All this makes me wonder about the dire warnings that a certain Thomas Robert Malthus made back in 1798, where he suggested that eventually famine and disease would check population growth. He didn't reckon with things like the industrial revolution and the use of oil, both of which made agriculture infinitely more efficient and allowed the food supply to grow so quickly. Nor did he predict the advances in medicine that would reduce infant mortality rates and increase life-spans. I guess we can let him off as he didn't have a crystal ball or a handy Nostradamus kicking about.

On the other hand, maybe his predictions will come to be true in time. After all, this planet is a finite, pretty-much closed system with finite resources. Have we passed Peak Oil? We can only keep growing for so long, surely. Maybe science will find some other way to cheat nature again for a while, but eventually something like a plague will do for us, if we don't do ourselves in with our stupid fighting or polluting first. Maybe an asteroid will hit us, killing off large swathes of the population. I think about this kind of thing at night, keeping myself awake. That's just the way I am. I worry about stuff; I always have, and now that I have children I worry even more. What kind of world will they grow up in?

Of course, I think the worst thing that we could do is even start to entertain any notions of population control or reduction. Such measures would amount to genocide. There are massive differences in levels of wealth, education and culture, and some might think they have a right to decide who is worthy and who is worthless, but this is dangerous ground. Don't even go there.

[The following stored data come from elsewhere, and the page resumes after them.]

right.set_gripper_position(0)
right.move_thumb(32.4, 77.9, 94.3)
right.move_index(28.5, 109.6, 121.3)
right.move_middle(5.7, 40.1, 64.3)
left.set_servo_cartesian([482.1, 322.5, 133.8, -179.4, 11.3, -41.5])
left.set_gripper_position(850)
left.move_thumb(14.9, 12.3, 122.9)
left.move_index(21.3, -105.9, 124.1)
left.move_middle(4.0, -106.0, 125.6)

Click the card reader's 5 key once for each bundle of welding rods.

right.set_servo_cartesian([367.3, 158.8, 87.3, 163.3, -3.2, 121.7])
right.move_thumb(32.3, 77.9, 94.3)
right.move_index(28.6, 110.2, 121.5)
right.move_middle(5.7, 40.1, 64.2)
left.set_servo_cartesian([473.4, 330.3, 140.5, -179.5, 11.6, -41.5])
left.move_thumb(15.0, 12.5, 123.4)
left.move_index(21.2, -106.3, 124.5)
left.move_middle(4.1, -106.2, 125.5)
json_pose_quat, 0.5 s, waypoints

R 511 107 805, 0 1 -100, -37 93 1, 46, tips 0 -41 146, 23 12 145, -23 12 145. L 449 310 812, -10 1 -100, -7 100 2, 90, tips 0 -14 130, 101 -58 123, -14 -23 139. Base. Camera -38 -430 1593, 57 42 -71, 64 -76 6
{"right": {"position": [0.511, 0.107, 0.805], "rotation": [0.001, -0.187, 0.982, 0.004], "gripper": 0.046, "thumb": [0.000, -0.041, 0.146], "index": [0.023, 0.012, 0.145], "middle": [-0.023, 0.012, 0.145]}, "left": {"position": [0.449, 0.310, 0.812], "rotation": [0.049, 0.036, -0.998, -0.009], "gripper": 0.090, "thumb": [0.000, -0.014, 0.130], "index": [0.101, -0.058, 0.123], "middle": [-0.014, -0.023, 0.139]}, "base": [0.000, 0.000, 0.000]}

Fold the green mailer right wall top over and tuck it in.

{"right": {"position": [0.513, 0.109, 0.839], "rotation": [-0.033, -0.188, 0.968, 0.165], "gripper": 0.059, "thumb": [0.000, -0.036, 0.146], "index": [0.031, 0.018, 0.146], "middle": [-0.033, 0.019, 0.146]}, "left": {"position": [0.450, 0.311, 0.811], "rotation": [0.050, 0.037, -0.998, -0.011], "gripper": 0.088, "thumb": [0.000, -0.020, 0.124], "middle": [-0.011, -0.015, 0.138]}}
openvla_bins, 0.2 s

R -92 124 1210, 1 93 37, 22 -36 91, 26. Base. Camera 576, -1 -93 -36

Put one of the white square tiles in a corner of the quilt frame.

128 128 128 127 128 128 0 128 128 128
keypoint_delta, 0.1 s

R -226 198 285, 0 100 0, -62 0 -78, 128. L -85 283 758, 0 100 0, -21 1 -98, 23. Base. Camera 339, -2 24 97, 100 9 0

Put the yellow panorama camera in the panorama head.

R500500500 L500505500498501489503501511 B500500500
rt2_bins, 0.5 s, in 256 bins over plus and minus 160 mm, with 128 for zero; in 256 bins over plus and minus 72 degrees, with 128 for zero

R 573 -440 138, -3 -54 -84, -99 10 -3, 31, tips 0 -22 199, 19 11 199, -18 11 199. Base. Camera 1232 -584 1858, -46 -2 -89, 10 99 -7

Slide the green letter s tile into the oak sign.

One book I read a few years still resonates strongly with me. It's called "Ishmael" and was written by Daniel Quinn. It basically tells the story of how man came to believe it had dominion over the Earth and all other living things and how the development of agriculture 10,000 years ago was a huge turning point in history which has lead to a profoundly sick civilisation where we live completely at odds with nature. It's certainly food for thought. Of course, it wouldn't be sensible to promote a return to caveman-style living, it's not practical and I look terrible in a loin cloth. Still, I do think we should think more about how we exploit the world around us, including other living things.

Excuse me now. I'm off to hug a tree.